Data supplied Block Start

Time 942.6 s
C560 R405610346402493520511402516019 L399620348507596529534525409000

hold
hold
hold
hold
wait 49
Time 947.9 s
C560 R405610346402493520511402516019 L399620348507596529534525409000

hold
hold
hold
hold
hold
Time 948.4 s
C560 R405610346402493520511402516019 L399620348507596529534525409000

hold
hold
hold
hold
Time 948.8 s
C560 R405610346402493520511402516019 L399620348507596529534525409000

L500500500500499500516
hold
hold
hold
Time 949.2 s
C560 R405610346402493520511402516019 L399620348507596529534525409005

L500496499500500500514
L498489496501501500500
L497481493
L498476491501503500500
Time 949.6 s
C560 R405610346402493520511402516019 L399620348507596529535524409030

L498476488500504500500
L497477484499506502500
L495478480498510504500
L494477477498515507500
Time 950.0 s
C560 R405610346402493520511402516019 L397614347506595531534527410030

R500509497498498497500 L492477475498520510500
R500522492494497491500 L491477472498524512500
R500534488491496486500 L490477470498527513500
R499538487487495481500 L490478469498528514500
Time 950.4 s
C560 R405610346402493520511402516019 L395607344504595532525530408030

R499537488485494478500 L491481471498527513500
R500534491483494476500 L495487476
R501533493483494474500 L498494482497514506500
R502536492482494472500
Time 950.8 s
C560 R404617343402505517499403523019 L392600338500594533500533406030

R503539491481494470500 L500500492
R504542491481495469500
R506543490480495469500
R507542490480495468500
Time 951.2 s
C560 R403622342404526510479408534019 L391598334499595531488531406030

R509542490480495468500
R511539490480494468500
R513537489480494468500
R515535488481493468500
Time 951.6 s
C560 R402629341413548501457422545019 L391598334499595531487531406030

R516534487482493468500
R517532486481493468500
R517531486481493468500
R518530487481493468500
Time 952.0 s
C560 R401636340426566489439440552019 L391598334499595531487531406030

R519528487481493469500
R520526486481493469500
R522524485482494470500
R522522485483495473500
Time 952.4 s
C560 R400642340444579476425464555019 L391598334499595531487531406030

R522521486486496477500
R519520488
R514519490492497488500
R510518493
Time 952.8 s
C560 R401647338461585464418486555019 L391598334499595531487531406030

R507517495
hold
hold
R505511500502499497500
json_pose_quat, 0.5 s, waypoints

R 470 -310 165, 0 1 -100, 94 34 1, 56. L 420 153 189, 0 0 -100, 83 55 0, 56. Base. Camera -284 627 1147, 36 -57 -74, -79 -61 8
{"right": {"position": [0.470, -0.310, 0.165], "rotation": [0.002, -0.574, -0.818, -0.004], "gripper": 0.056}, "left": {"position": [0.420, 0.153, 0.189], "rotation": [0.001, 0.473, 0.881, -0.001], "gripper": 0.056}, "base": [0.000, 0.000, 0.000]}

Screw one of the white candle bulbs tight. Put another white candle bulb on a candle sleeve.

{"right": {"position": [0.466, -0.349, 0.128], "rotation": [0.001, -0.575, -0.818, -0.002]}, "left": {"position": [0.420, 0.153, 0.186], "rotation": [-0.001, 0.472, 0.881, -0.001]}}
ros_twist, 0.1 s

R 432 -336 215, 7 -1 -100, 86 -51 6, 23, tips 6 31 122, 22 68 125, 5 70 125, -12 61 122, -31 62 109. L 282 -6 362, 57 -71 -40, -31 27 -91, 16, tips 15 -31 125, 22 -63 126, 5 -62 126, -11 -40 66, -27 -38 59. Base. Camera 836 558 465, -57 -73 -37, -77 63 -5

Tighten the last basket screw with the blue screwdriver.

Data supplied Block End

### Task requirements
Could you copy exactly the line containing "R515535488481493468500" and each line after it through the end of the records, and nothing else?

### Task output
R515535488481493468500
Time 951.6 s
C560 R402629341413548501457422545019 L391598334499595531487531406030

R516534487482493468500
R517532486481493468500
R517531486481493468500
R518530487481493468500
Time 952.0 s
C560 R401636340426566489439440552019 L391598334499595531487531406030

R519528487481493469500
R520526486481493469500
R522524485482494470500
R522522485483495473500
Time 952.4 s
C560 R400642340444579476425464555019 L391598334499595531487531406030

R522521486486496477500
R519520488
R514519490492497488500
R510518493
Time 952.8 s
C560 R401647338461585464418486555019 L391598334499595531487531406030

R507517495
hold
hold
R505511500502499497500
json_pose_quat, 0.5 s, waypoints

R 470 -310 165, 0 1 -100, 94 34 1, 56. L 420 153 189, 0 0 -100, 83 55 0, 56. Base. Camera -284 627 1147, 36 -57 -74, -79 -61 8
{"right": {"position": [0.470, -0.310, 0.165], "rotation": [0.002, -0.574, -0.818, -0.004], "gripper": 0.056}, "left": {"position": [0.420, 0.153, 0.189], "rotation": [0.001, 0.473, 0.881, -0.001], "gripper": 0.056}, "base": [0.000, 0.000, 0.000]}

Screw one of the white candle bulbs tight. Put another white candle bulb on a candle sleeve.

{"right": {"position": [0.466, -0.349, 0.128], "rotation": [0.001, -0.575, -0.818, -0.002]}, "left": {"position": [0.420, 0.153, 0.186], "rotation": [-0.001, 0.472, 0.881, -0.001]}}
ros_twist, 0.1 s

R 432 -336 215, 7 -1 -100, 86 -51 6, 23, tips 6 31 122, 22 68 125, 5 70 125, -12 61 122, -31 62 109. L 282 -6 362, 57 -71 -40, -31 27 -91, 16, tips 15 -31 125, 22 -63 126, 5 -62 126, -11 -40 66, -27 -38 59. Base. Camera 836 558 465, -57 -73 -37, -77 63 -5

Tighten the last basket screw with the blue screwdriver.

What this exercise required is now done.